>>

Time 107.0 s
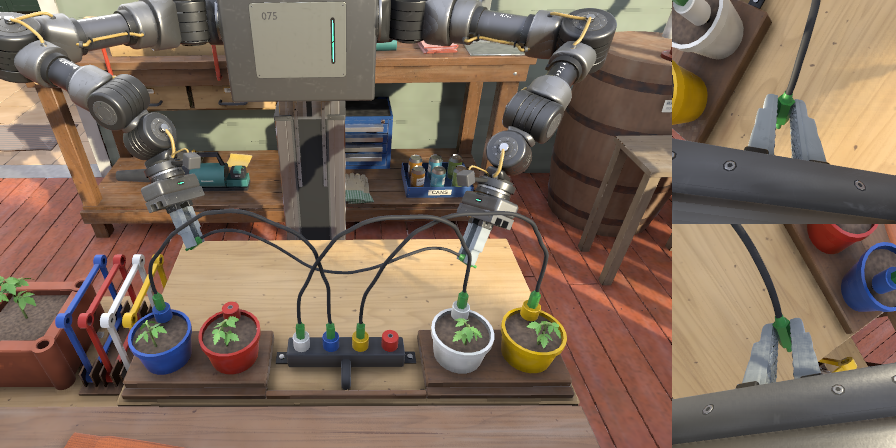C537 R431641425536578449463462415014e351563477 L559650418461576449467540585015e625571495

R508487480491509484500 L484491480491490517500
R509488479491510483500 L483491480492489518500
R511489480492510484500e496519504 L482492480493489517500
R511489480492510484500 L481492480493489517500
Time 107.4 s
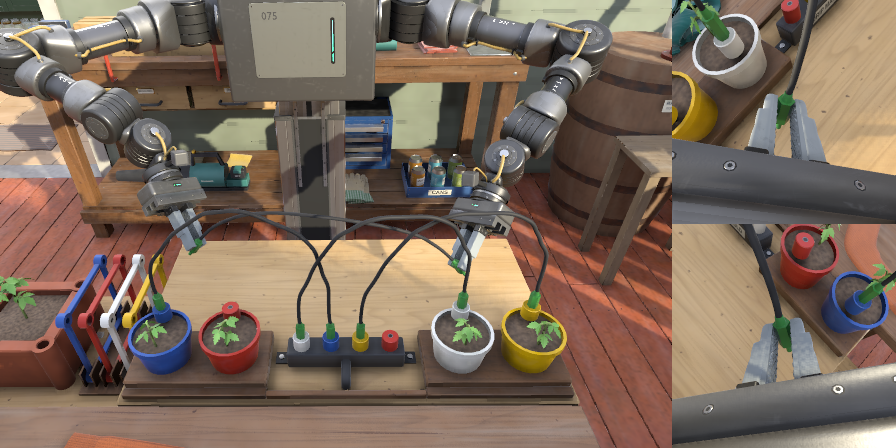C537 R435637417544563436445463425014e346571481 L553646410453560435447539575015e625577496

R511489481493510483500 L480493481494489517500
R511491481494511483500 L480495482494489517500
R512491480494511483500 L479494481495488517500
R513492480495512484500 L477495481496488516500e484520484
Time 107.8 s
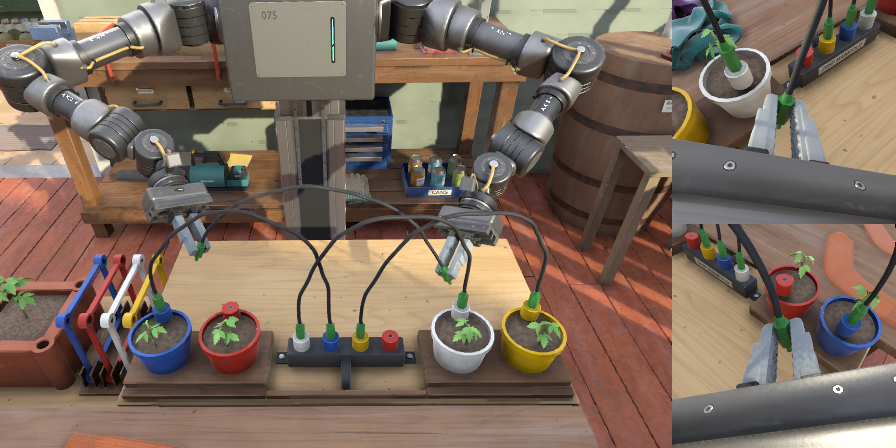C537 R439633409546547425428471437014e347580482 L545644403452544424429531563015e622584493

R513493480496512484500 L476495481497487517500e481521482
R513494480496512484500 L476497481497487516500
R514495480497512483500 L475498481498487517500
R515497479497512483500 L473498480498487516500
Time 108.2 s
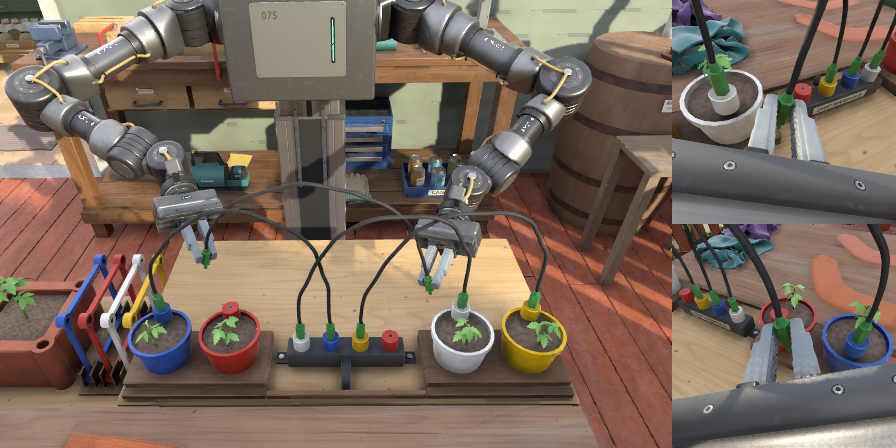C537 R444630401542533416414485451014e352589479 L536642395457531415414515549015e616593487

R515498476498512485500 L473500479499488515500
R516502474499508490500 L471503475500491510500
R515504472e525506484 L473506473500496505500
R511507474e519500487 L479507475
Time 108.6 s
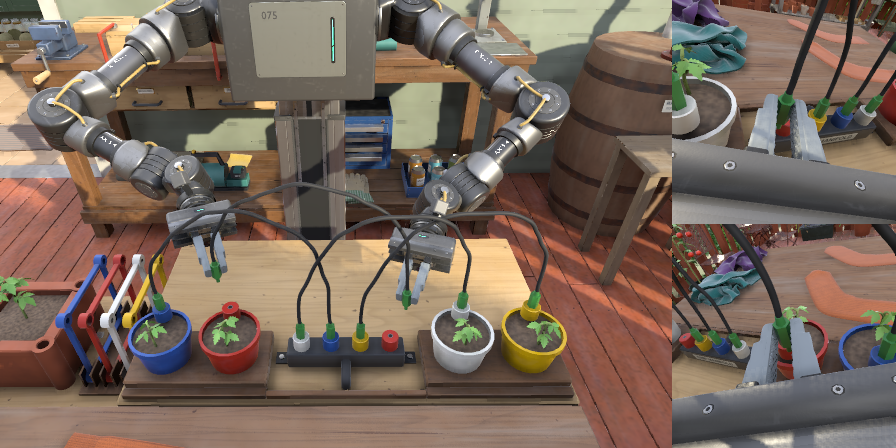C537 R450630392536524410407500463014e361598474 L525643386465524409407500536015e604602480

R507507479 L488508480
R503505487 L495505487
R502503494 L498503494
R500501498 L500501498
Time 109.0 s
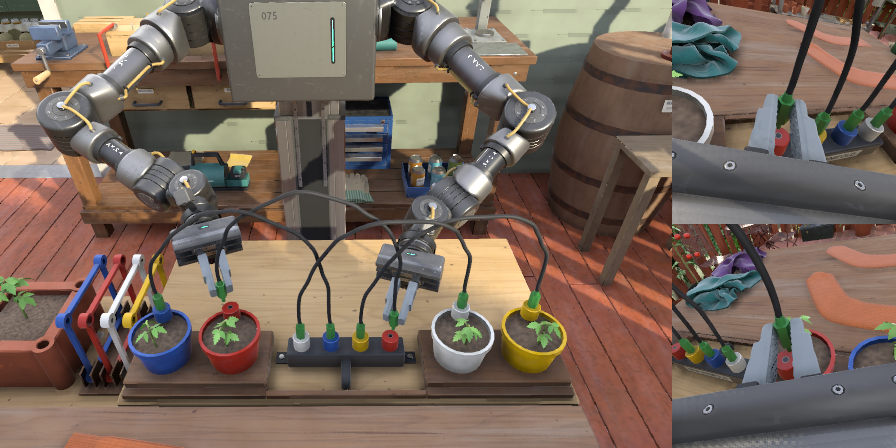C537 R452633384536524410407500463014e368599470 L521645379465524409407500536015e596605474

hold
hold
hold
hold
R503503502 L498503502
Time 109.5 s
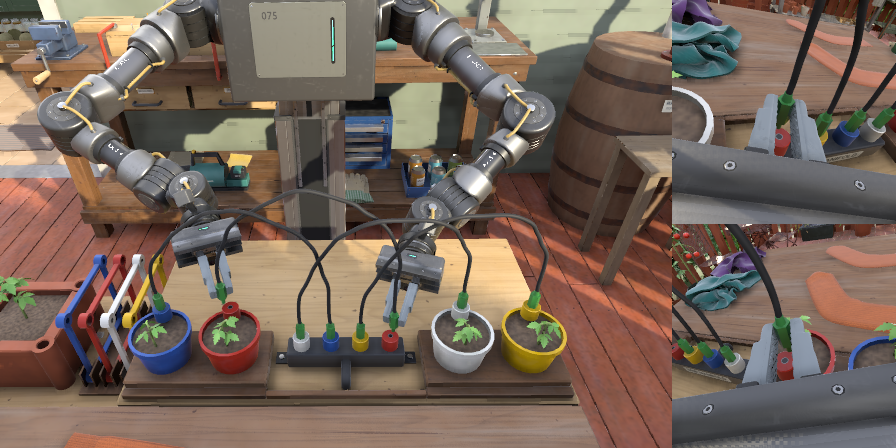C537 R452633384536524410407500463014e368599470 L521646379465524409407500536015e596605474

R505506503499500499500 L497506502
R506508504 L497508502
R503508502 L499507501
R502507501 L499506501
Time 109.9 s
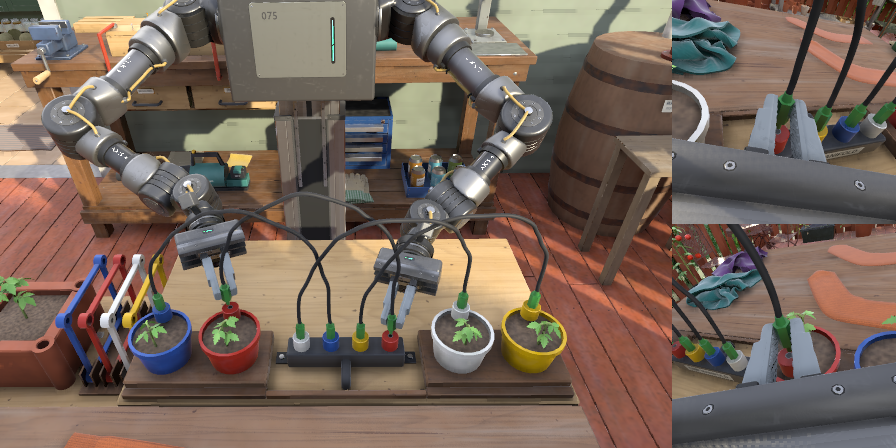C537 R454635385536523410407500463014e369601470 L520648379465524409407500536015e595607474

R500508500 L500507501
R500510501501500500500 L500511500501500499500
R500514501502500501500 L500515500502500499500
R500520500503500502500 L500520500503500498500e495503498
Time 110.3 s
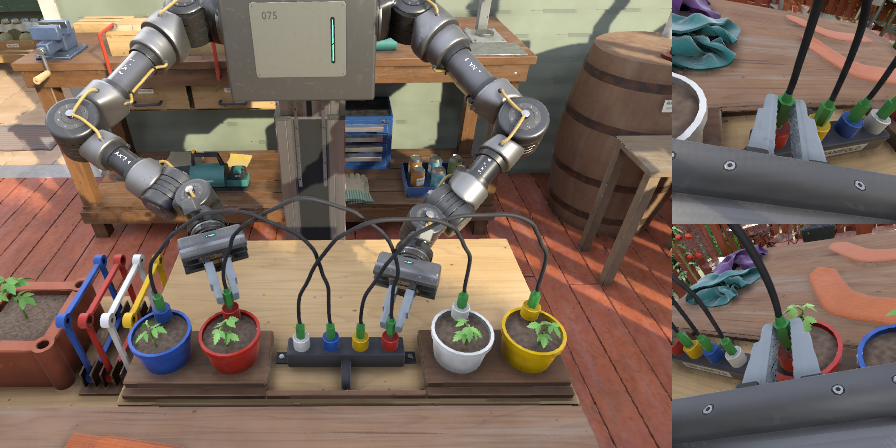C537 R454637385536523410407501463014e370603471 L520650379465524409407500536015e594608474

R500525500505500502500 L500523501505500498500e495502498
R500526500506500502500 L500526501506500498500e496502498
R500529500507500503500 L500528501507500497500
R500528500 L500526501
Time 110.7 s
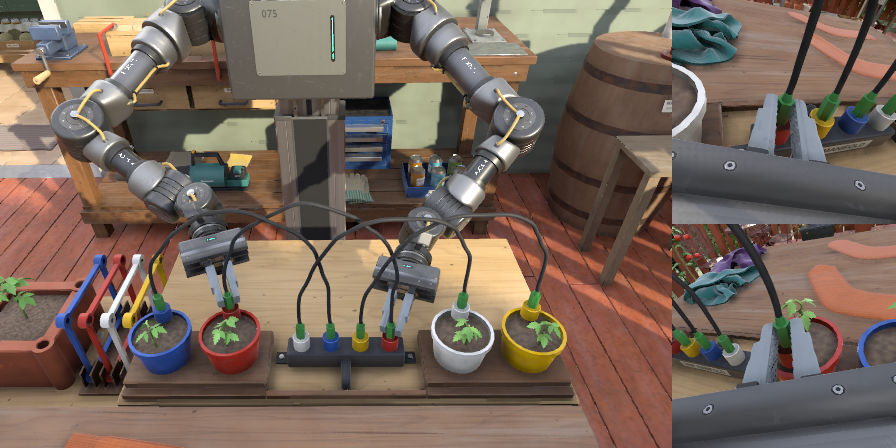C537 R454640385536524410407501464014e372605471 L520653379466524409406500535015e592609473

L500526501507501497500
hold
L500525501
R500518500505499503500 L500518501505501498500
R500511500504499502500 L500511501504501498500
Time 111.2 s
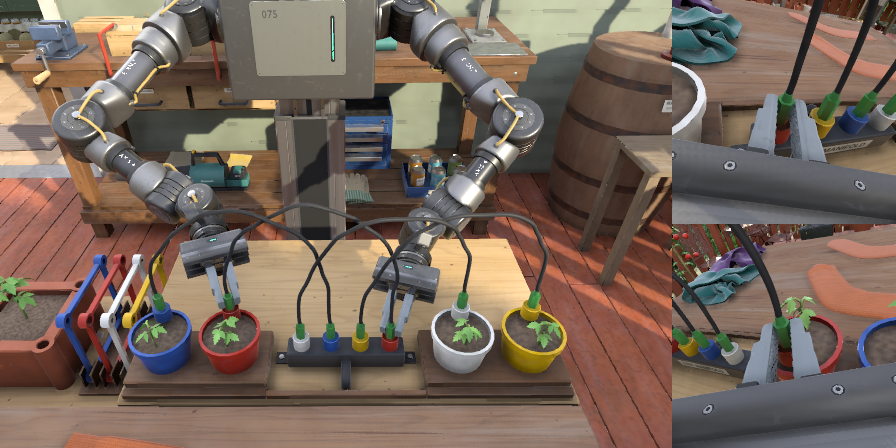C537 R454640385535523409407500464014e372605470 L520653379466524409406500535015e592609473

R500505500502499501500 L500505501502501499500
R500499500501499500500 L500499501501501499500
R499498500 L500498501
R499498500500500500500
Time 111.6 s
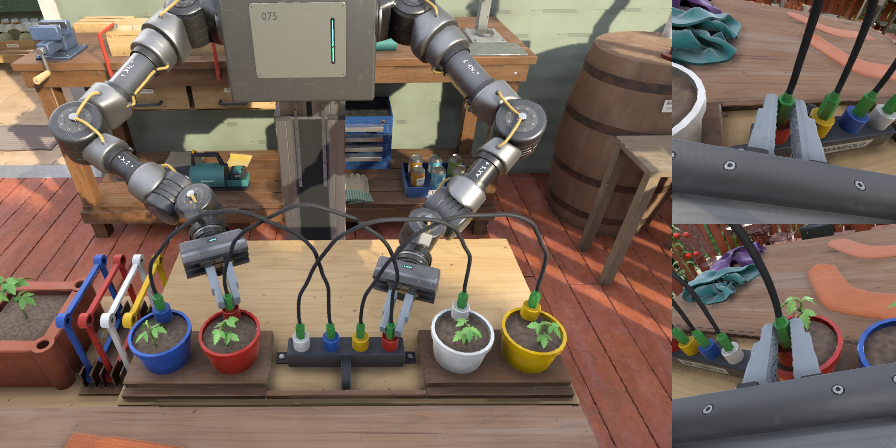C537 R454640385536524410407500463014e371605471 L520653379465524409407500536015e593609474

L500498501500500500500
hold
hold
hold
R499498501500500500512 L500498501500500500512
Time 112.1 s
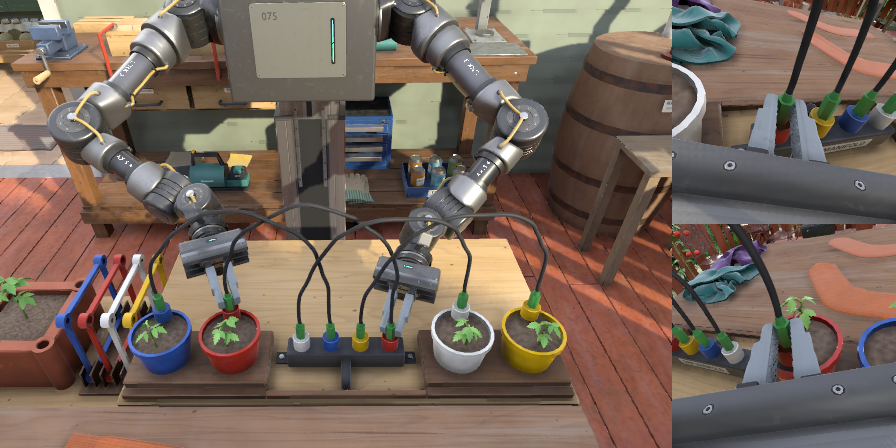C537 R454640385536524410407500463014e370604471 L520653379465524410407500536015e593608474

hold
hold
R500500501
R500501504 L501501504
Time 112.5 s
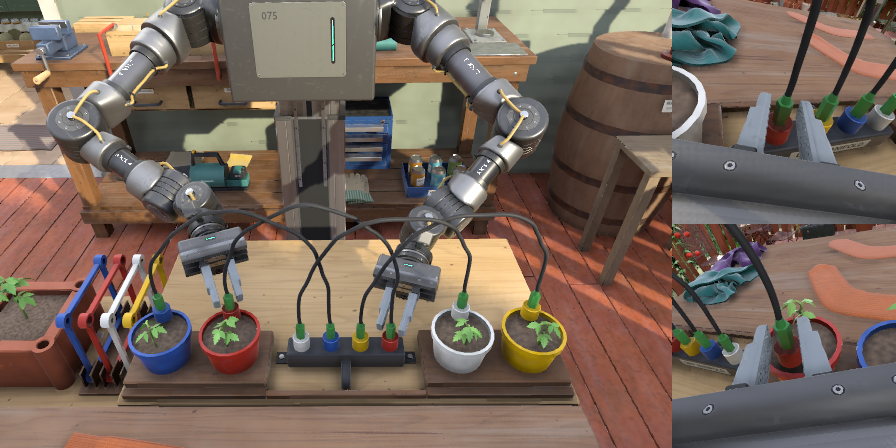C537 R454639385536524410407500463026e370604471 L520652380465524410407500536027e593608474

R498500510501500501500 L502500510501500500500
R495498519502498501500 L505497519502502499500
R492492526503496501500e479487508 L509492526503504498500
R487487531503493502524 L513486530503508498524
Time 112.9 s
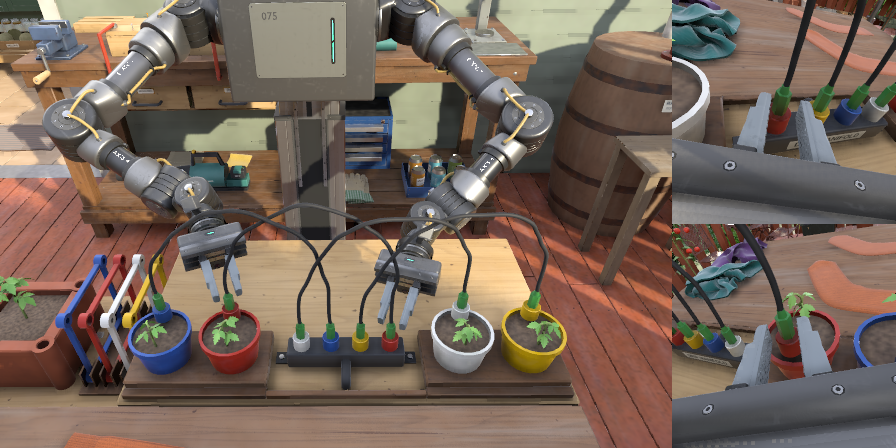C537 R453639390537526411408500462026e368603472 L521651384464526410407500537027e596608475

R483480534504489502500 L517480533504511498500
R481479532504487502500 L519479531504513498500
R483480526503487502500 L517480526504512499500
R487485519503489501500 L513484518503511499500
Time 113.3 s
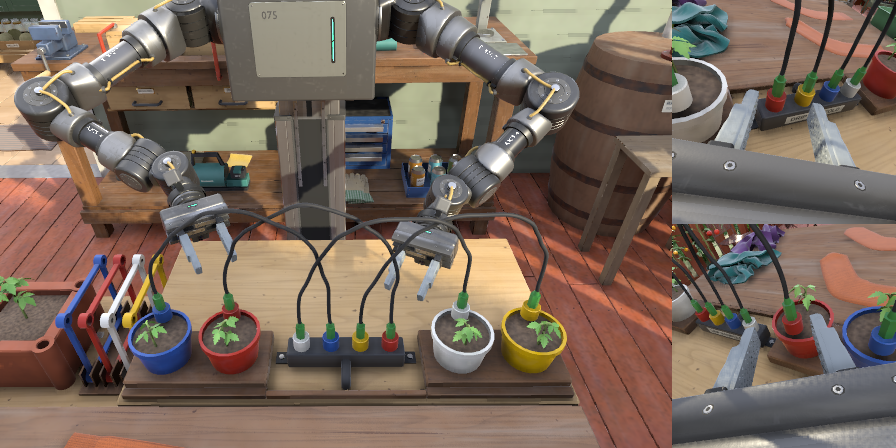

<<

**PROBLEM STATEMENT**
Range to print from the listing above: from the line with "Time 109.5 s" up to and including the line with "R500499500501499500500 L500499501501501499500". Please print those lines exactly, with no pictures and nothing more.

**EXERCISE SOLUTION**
Time 109.5 s
C537 R452633384536524410407500463014e368599470 L521646379465524409407500536015e596605474

R505506503499500499500 L497506502
R506508504 L497508502
R503508502 L499507501
R502507501 L499506501
Time 109.9 s
C537 R454635385536523410407500463014e369601470 L520648379465524409407500536015e595607474

R500508500 L500507501
R500510501501500500500 L500511500501500499500
R500514501502500501500 L500515500502500499500
R500520500503500502500 L500520500503500498500e495503498
Time 110.3 s
C537 R454637385536523410407501463014e370603471 L520650379465524409407500536015e594608474

R500525500505500502500 L500523501505500498500e495502498
R500526500506500502500 L500526501506500498500e496502498
R500529500507500503500 L500528501507500497500
R500528500 L500526501
Time 110.7 s
C537 R454640385536524410407501464014e372605471 L520653379466524409406500535015e592609473

L500526501507501497500
hold
L500525501
R500518500505499503500 L500518501505501498500
R500511500504499502500 L500511501504501498500
Time 111.2 s
C537 R454640385535523409407500464014e372605470 L520653379466524409406500535015e592609473

R500505500502499501500 L500505501502501499500
R500499500501499500500 L500499501501501499500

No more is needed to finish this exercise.